Выбрать главу
Но всё плывет — деревья, песня… мимо, — не надо спать, совсем не надо спать… Вот кисточки и блюдечко кармина — опять работа, оторопь опять… Кармин ли?.. Не варенье ли?.. Добычин попробовал… Поганое — невмочь…
По-прежнему помчался день обычен — а впрочем — день ли? Может, вечер? Ночь?
У нас темнеет в Ленинграде рано, густая ночь — владычица зимой, оконная надоедает рама, с пяти часов подернутая тьмой. Хозяйки ждут своих мужей усталых, — они домой приходят до шести… И дворники сидят на пьедесталах полярными медведями в шерсти.
Уже нахохлился пушистый чижик, под ним тюльпаны мощные цветут, и с улицы отъявленных мальчишек домой мамаши за уши ведут. А ночь идет. Она вползает в стены, она берет во тьму за домом дом, она владычествует… Скоро все мы за чижиком нахохлимся, уснем. На дворнике поблескивает бляха, он захрапел в предутреннем дыму, и только где-то пьяница-гуляка не спит — поет, что весело ему.
Добычин встал. И тонкие омыл он под краном руки. Поглядел в окно. А ходики, тиктикая уныло, показывали за полночь давно. Знобило что-то. Ударяло в холод, и в изморозь, и в голод, и в тоску. И тонкий череп, будто бы надколот, разваливался, падал по куску.
Потом пошел тяжелым снегом талым, — кидало в сторону, валило с ног, на лестнице Добычина шатало, но он свое бессилье превозмог. Он шел домой. Да нет — куда же шел он? Дома шагали рядом у плеча, и снег живой под валенком тяжелым похрустывал, как вошь, как саранча. Метелица гуляла, потаскуха, по Невскому. Морозить начало. И ни огня. Ни говора. Ни стука. Нигде. Ни человека. Ничего. С немалыми причудами поземка: то завивает змейку и венок, то сделает веселого бесенка — бесенок прыг… Рассыпался у ног. То дразнится невиданною рожей и осыпает острою порошей, беснуется, на выдумки хитра, повоевать до ясной, до хорошей, до радостной погоды, до утра. По всей по глади Невского проспекта (Добычин увидал через пургу) хлыстов радеет яростная секта, и он в ее бушующем кругу. Она с распущенными волосами, она одна жива под небесами — метет платками, вышитыми алым, подскочит вверх и стелется опять и под одним стоцветным одеялом его с собой укладывает спать.

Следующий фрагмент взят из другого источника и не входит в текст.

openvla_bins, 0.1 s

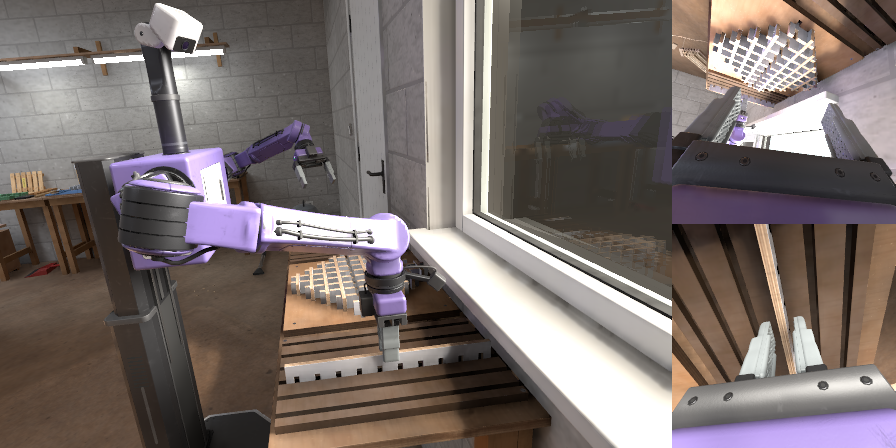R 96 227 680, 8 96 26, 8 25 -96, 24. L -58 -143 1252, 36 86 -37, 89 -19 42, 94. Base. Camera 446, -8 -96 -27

И боги темные с икон старинных, кровавым намалеваны, грубы, — туда же вниз. На снеговых перинах вповалку с ними божии рабы. Скорей домой — но улица туманна, морозами набитая битком… Скорей домой, где теплота дивана и чайника и воблы с кипятком…
Скорей домой — но перед ним со стоном, с ужимкою приплясывает снег… Скорей домой — и вдруг перед Семеном огромный возникает человек. Он шел вперед, тяжелый над снегами, поскрипывая, грохоча, звеня шевровыми своими сапогами, начищенными сажей до огня. Он подвигался, фыркая могуче, шагал по бесенятам и венкам, и галифе, лиловые как тучи, не отставая, плыли по бокам. Шло от него железное сиянье, туманности, мечта, ацетилен… И руки у него по-обезьяньи висели, доставая до колен. Он отряхался — всё на нем звенело, он оступался, по снегу скользя, и сквозь пургу ладонь его синела, но так синеть от холода нельзя. Не человек, не призрак и не леший, кавалерийской стянутый бекешей. Ремнями, светлыми перевитая, производя сверкание и гром, была его бекеша золотая отделана мерлушки серебром. За ним, на пол-аршина отставая, не в лад гремела шашка боевая нарядной, золоченою ножной, и на ремнях, от черноты горящих, висел недвижно маузера ящик, как будто безобидный и смешной. Он мог убить врага или на милость махнуть рукой: иди, мол, уходи… Он шел с воины, война за ним дымилась и клокотала бурей впереди. Она ему навеки повелела, чтобы в ладонь, прозрачна и чиста, на злой папахе, сломанной налево, алела пятипалая звезда.